Fiscal 2015 Performance Measures
Measure       Threshold   Target     Maximum
  Weighting   Goal   % of Target
Goal
  % of Target
Payout
  Goal     Goal     % of Target
Goal
  % of Target
Payout

Sales

  40%   $82.70   95%   10%   $ 87.06      $ 104.47      120%   200%

Operating Profit

  40%   $10.35   90%   10%   $ 11.50      $ 13.80      120%   200%

Inventory Turns

  20%       4.33   90%   10%     4.81            5.77      120%   200%

The operating profit threshold must be met for any MIP payout to occur. The relative weighting among the goals was determined by the LDC Committee with input from the CEO and the EVP-HR to reflect the Company’s priorities for Fiscal 2015. The LDC Committee aligned the weighting of the sales and operating profit goals to emphasize top line sales growth balanced with the Company’s continued focus on profitability as a means to drive bottom line results for shareholders.
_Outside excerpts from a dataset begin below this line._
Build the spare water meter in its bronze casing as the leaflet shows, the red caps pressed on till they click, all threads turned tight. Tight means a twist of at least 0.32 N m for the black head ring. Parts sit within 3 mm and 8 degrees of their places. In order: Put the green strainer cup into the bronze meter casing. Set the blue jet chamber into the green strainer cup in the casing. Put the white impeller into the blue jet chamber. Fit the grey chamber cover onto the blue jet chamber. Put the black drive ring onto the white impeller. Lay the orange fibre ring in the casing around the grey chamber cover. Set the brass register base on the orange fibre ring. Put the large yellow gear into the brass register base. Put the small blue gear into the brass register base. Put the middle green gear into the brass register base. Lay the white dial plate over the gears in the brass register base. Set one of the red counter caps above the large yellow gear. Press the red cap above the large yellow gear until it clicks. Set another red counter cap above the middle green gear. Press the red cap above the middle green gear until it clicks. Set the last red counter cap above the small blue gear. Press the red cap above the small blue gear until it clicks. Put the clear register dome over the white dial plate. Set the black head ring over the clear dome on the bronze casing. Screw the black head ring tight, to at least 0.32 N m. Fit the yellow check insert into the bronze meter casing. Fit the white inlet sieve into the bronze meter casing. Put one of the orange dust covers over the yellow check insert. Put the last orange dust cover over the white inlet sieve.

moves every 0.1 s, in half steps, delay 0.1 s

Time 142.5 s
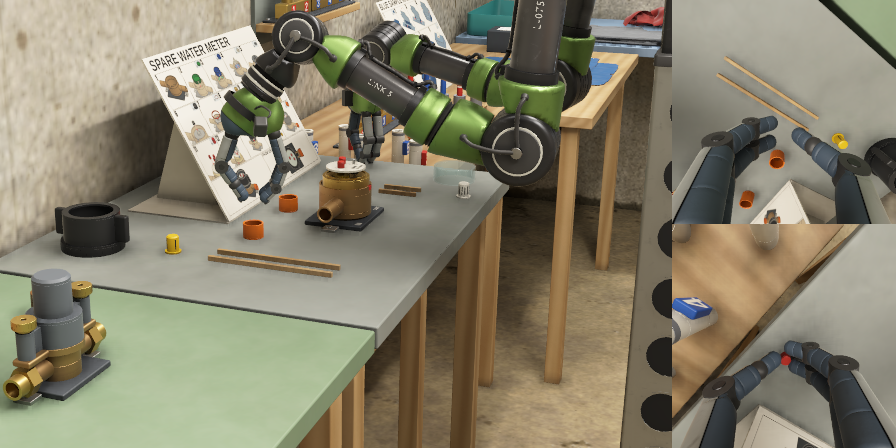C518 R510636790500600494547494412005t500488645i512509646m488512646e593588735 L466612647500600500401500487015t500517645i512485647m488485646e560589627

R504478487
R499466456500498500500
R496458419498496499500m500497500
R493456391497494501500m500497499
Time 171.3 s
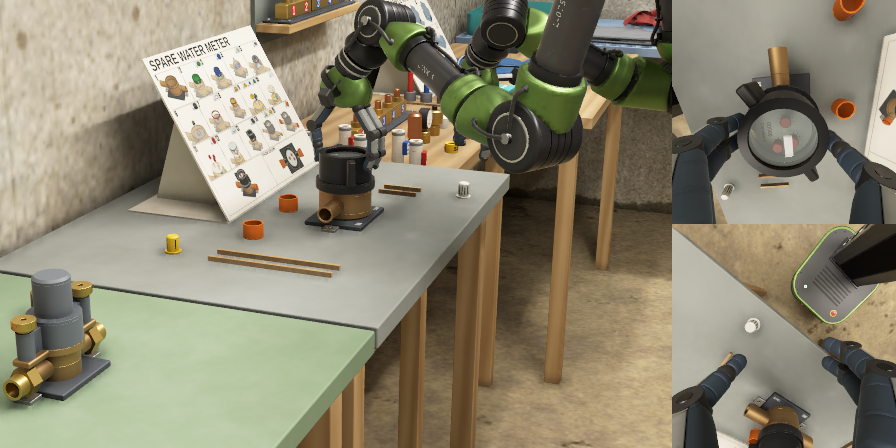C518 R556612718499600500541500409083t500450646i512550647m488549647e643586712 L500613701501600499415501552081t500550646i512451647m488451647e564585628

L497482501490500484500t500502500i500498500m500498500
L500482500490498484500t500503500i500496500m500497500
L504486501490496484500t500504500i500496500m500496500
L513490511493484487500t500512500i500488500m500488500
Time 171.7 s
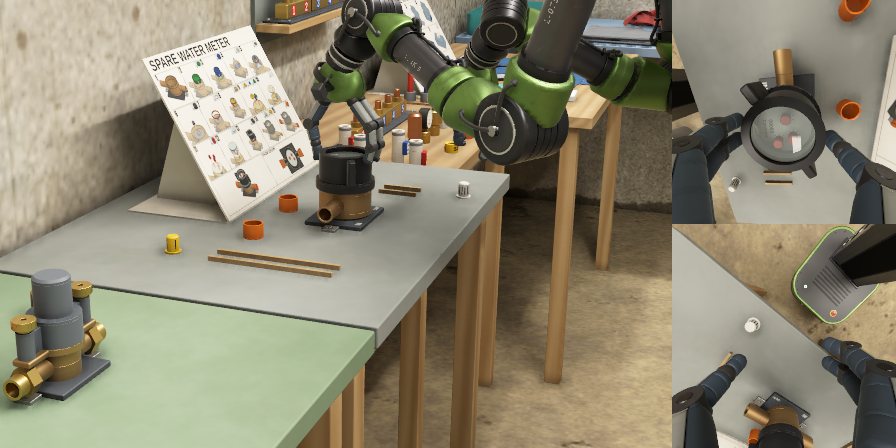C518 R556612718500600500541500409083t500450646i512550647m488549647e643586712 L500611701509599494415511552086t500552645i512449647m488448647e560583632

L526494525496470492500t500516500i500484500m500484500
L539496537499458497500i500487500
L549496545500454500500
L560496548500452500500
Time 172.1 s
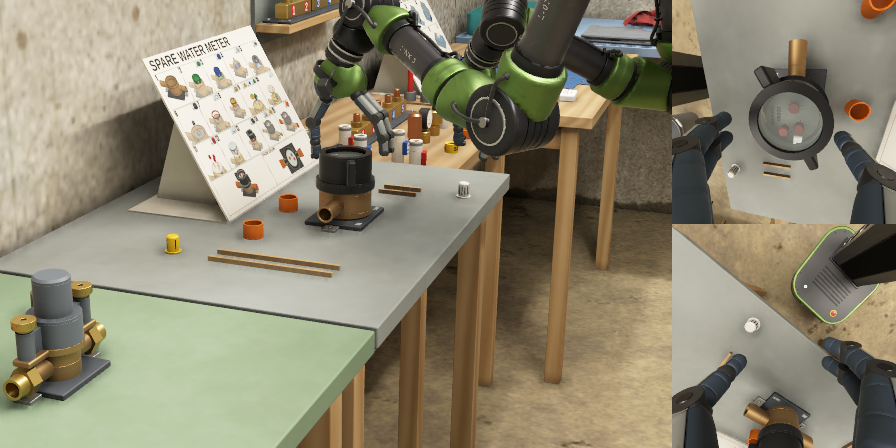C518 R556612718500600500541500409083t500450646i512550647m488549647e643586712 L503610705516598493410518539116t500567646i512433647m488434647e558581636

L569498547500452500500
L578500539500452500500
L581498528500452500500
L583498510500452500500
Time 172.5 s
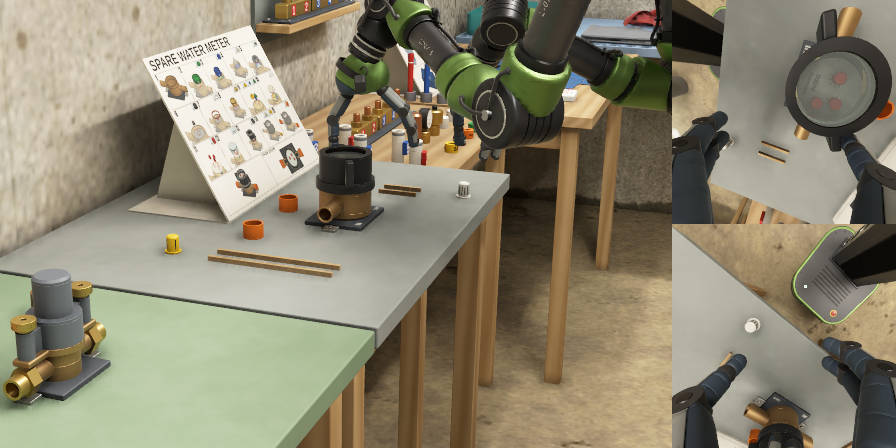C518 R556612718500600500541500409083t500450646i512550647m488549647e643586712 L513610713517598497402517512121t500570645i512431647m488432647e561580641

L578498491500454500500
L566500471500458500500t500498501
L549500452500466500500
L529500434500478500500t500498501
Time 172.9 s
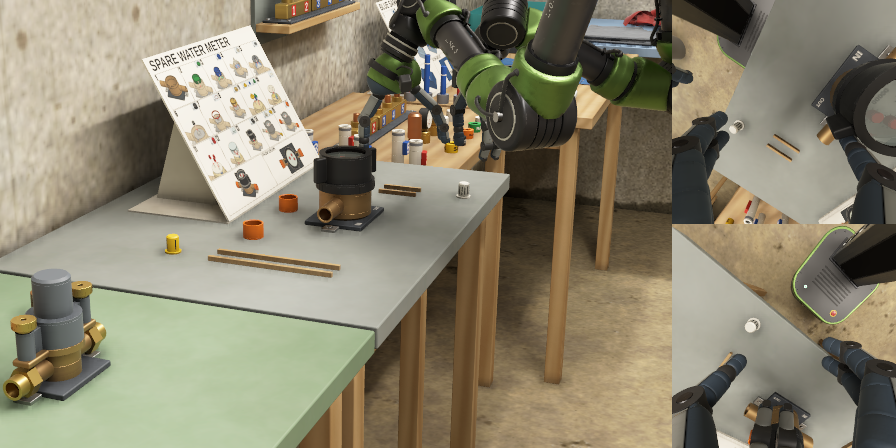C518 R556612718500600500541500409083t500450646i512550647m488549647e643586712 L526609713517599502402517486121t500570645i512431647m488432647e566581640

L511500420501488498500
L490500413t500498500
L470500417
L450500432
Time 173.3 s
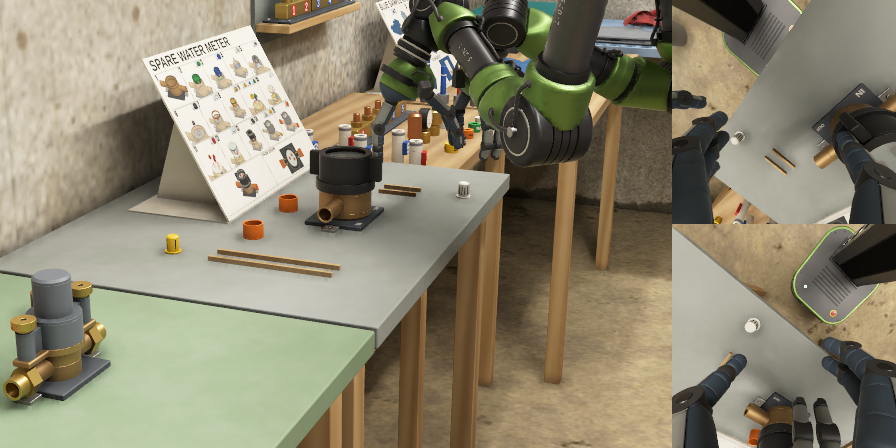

Adjustments.    The pre-established definitions of sales and operating profit under the MIP provided for adjustments for the impact of acquisitions or dispositions of businesses with annualized sales of $1 billion or more and, for operating profit, nonrecurring charges and write-offs exceeding $50 million in the aggregate for specified types of strategic restructuring transactions. The LDC Committee adopted these definitions for plan purposes because it believes these types of strategic decisions support the long-term best interests of the Company and should not adversely affect incentive opportunities. The LDC Committee also included in the pre-established definitions of sales and operating profit under the MIP an adjustment to neutralize the impact of any change (positive or negative) in currency exchange rates during the fiscal year. The addition of this adjustment reflected the significant volatility in exchange rates and increase in the value of the U.S. dollar against other currencies, in particular the Canadian dollar and the Mexican peso, that began in late Fiscal 2014 and was expected to continue in Fiscal 2015. The LDC Committee noted that adjustments for currency fluctuations are not uncommon for large multi-national corporations. These fluctuations represent external, macro-economic influences outside of the control of the executive officers, and the LDC Committee believed that they should not adversely affect incentive opportunities.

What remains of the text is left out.